Abstract
Graphene and its derivates offer a wide range of possibilities in the electroanalysis field, mainly owing to their biocompatibility, low-cost, and easy tuning. This work reports the development of an enzymatic biosensor using reduced graphene oxide (RGO) as a key nanomaterial for the detection of contaminants of emerging concern (CECs). RGO was obtained from the electrochemical reduction of graphene oxide (GO), an intermediate previously synthesized in the laboratory by a wet chemistry top-down approach. The extensive characterization of this material was carried out to evaluate its proper inclusion in the biosensor arrangement. The results demonstrated the presence of GO or RGO and their correct integration on the sensor surface.

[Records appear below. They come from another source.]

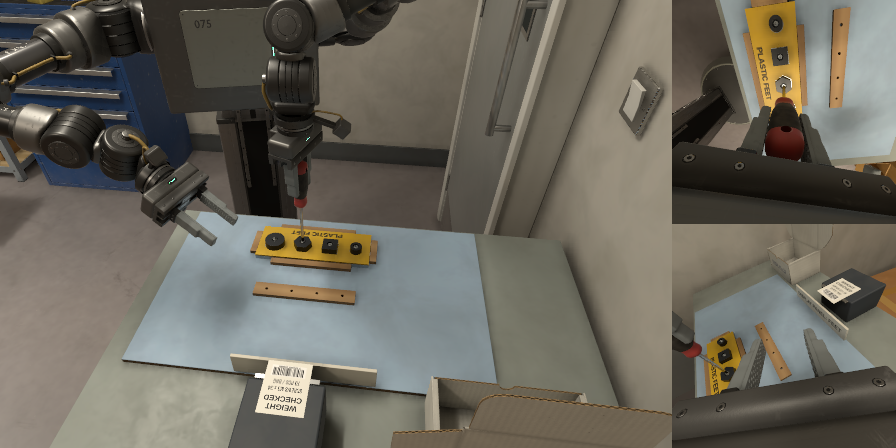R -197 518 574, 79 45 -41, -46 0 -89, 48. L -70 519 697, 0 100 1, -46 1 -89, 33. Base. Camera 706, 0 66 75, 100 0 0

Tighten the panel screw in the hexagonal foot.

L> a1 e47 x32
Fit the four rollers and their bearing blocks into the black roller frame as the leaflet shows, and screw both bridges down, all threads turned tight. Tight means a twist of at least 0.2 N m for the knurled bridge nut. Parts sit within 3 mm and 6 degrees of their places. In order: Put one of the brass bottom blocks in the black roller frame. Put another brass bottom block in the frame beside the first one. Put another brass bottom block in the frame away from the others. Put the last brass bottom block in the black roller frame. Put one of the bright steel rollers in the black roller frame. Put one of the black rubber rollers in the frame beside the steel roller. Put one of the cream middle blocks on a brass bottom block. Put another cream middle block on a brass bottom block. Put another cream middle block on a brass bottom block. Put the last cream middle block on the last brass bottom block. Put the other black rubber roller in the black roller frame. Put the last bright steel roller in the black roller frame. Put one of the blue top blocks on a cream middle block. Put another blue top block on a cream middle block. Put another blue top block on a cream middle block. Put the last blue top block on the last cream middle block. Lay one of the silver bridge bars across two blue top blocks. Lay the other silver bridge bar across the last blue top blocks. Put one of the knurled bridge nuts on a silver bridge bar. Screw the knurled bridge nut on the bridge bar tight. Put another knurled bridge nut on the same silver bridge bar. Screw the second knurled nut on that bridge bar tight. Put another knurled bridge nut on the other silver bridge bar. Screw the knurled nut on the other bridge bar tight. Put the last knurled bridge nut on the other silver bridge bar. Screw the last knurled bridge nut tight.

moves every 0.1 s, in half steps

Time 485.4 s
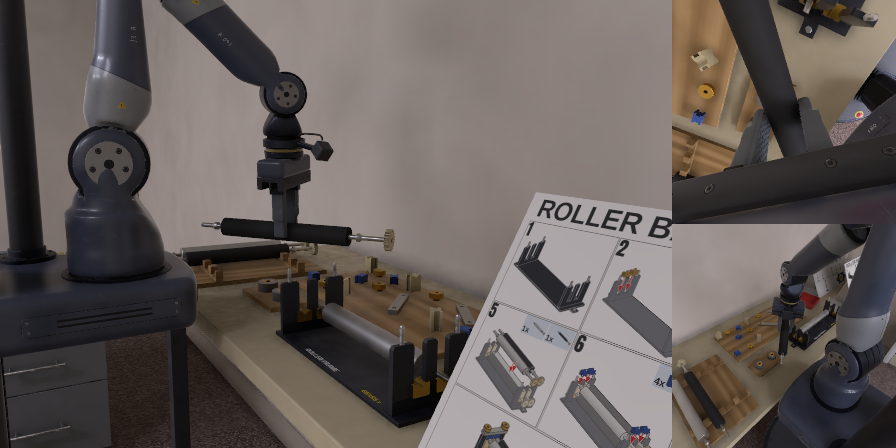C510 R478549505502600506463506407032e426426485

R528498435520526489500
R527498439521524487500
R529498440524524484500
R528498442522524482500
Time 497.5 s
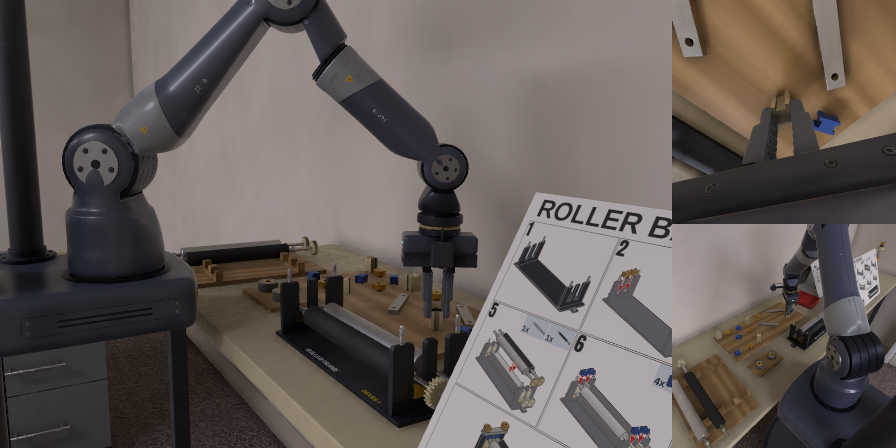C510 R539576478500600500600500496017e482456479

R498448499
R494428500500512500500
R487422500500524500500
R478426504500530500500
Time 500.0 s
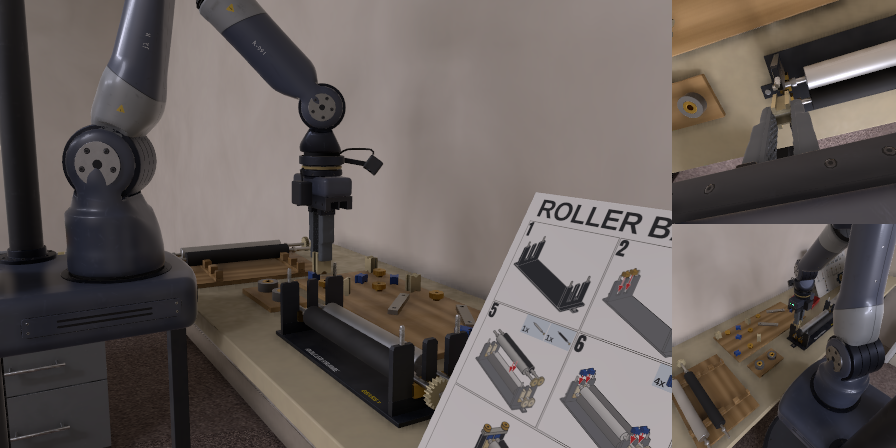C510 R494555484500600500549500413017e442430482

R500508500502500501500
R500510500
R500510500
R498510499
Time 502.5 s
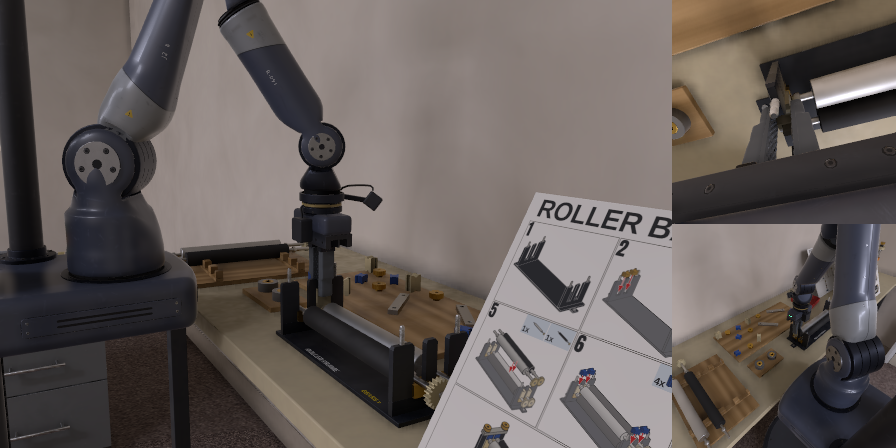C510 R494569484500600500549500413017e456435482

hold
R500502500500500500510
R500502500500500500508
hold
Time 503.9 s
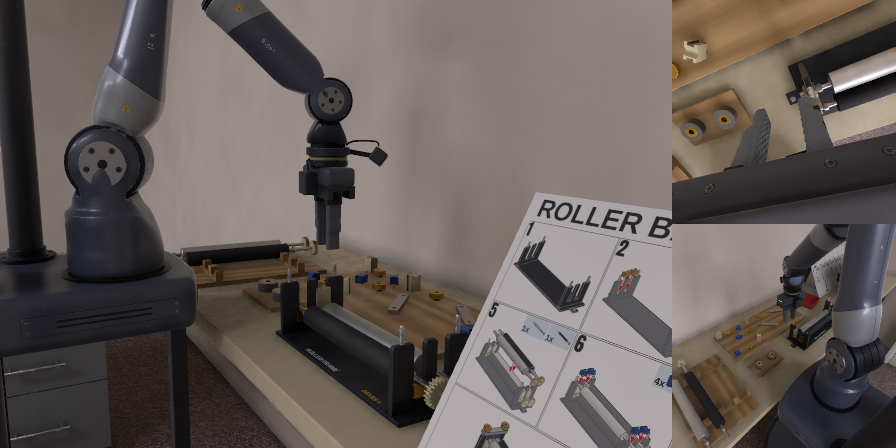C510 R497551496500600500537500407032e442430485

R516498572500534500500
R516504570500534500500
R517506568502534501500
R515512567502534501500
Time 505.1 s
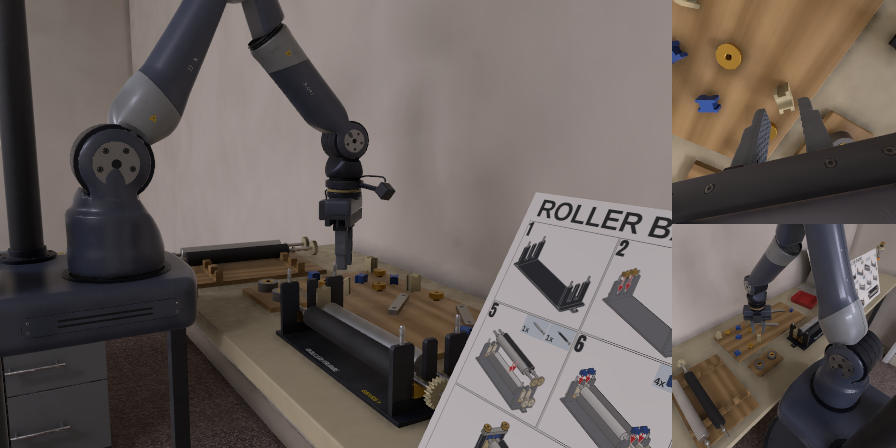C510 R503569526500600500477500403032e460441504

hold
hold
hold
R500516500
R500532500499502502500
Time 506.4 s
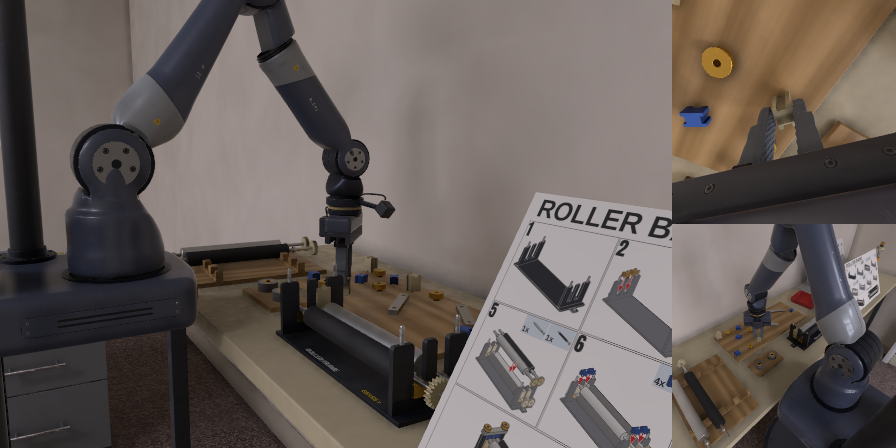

The detection of CECs was carried out by modifying the graphene platform with a laccase enzyme, turning the sensor into a more selective and sensitive device. Laccase was linked covalently to RGO using the remaining carboxylic groups of the reduction step and the carbodiimide reaction. After the calibration and characterization of the biosensor versus catechol, a standard laccase substrate, EDTA and benzoic acid were detected satisfactorily as inhibiting agents of the enzyme catalysis obtaining inhibition constants for EDTA and benzoic acid of 25 and 17 mmol·L−1, respectively, and a maximum inhibition percentage of the 25% for the EDTA and 60% for the benzoic acid.
Highlights
A chemical sensor is defined by IUPAC as a device that transforms chemical information into an useful analytical signal [1]
Since the discovery of graphene and its derived products, they have been gaining importance in the sensors and biosensors field [2]; one of the reasons for this is due to their synergistic effect when they are implemented as transducing materials [3,4]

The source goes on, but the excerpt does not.